»Daniel«, flüsterte sie.Der blaue Rauch der Zigarette umschleierte ihr Gesicht. Die Lippen leuchteten dunkelrot und feucht und hinterließen auf dem Filter blutige Spuren. Es gibt Menschen, an die man sich erinnert, und andere, von denen man träumt. Für mich hatte Nuria Monfort die Glaubwürdigkeit einer Fata Morgana: Man stellt sie nicht in Frage, man folgt ihr einfach, bis sie sich auflöst oder einen vernichtet. Ich folgte ihr in den engen, halbdunklen Raum, wo sich ihr Schreibtisch, ihre Bücher und die Sammlung der streng ausgerichteten Bleistifte befanden.

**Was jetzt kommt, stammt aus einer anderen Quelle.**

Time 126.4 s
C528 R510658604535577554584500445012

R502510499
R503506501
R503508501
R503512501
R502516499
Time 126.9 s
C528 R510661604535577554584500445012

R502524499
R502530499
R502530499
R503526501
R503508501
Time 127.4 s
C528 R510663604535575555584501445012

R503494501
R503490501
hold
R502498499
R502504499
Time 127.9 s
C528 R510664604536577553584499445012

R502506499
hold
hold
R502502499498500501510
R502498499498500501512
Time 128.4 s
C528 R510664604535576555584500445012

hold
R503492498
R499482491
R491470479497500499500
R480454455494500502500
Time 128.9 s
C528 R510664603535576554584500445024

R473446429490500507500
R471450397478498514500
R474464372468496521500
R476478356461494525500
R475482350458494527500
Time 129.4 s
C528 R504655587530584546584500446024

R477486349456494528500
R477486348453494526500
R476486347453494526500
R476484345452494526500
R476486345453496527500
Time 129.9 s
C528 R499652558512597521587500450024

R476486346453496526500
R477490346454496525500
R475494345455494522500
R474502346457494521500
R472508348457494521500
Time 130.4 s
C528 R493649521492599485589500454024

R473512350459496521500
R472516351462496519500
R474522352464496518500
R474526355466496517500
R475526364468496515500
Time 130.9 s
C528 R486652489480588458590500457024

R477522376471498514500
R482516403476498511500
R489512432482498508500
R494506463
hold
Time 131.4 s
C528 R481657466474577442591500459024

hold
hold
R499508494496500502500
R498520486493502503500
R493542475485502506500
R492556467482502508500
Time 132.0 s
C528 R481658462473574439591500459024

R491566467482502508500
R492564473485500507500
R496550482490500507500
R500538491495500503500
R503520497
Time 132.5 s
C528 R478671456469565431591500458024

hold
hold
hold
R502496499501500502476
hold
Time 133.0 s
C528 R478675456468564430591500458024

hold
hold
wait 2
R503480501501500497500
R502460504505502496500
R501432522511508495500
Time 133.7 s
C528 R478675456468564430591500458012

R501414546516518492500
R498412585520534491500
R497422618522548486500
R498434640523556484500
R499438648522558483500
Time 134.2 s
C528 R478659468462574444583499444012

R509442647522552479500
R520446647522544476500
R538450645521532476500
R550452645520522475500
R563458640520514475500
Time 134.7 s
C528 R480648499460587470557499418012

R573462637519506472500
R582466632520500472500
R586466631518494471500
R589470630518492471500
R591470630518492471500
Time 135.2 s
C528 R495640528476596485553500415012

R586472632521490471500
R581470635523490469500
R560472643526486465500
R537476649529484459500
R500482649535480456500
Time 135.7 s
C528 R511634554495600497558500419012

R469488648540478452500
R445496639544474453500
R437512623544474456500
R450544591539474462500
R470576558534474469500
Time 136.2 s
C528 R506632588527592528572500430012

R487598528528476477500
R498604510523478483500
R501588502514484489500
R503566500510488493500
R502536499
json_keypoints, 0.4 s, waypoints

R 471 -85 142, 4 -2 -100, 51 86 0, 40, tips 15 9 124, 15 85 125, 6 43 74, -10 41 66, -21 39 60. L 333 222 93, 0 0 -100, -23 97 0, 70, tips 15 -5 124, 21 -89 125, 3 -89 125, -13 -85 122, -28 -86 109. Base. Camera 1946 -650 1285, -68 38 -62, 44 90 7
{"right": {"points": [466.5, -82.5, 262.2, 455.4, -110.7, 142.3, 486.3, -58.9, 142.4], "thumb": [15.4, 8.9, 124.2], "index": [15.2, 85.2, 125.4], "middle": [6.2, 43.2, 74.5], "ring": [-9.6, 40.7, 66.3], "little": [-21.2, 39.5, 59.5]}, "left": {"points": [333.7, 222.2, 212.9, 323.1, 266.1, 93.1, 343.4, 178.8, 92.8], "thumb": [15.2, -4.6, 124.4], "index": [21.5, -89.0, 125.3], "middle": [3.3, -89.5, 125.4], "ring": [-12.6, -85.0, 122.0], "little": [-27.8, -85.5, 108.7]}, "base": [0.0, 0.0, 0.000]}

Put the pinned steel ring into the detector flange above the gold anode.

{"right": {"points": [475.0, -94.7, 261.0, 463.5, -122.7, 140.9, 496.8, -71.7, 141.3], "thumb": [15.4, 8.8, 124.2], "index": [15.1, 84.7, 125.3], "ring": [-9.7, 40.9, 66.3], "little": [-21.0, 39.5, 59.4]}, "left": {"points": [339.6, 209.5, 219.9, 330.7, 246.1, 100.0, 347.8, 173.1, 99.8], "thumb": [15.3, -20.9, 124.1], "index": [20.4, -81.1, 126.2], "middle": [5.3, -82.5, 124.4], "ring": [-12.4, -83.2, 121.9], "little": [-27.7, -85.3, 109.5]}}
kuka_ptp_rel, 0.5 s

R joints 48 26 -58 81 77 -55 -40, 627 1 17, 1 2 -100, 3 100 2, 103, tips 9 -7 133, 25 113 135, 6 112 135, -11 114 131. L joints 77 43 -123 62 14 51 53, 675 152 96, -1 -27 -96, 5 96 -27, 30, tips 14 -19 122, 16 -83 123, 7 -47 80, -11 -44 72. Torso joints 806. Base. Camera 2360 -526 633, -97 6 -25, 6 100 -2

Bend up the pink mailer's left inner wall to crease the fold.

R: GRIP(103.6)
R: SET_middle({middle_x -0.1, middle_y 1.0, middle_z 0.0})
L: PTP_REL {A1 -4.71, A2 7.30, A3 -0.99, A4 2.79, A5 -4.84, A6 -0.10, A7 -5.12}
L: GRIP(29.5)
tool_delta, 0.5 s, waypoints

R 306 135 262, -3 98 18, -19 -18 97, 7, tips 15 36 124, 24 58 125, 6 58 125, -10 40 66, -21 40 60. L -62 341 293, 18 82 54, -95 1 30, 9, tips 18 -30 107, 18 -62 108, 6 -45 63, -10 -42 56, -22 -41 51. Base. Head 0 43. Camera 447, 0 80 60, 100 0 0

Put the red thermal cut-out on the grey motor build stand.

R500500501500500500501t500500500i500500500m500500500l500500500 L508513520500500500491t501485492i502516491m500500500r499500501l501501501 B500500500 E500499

»Ich dachte, ich würde dich nicht wiedersehen.«
»Tut mir leid, Sie enttäuschen zu müssen.« Sie setzte sich auf den Schreibtischstuhl, schlug die Beine übereinander und lehnte sich zurück. Ich riß die Augen von ihrem Hals los und konzentrierte mich auf einen Feuchtigkeitsfleck an der Wand. Dann trat ich ans Fenster und warf einen raschen Blick auf den Platz. Keine Spur von Fermín. Hinter mir konnte ich Nuria Monfort atmen hören, ihren Blick spüren. Ich sprach, ohne vom Fenster wegzuschauen.
»Vor einigen Tagen hat ein guter Freund von mir herausgefunden, daß der Liegenschaftenverwalter, der für die ehemalige Wohnung der Familie Fortuny-Carax zuständig ist, die Korrespondenz an ein Postfach auf den Namen einer Anwaltskanzlei geschickt hatte, die offensichtlich nicht existiert. Derselbe Freund hat herausgefunden, daß die Person, die jahrelang die Sendungen für dieses Postfach abgeholt hatte, Ihren Namen benutzte, Señora Monfort…«
»Schweig.« Ich wandte mich um und sah, daß sie sich in die Schatten zurückzog.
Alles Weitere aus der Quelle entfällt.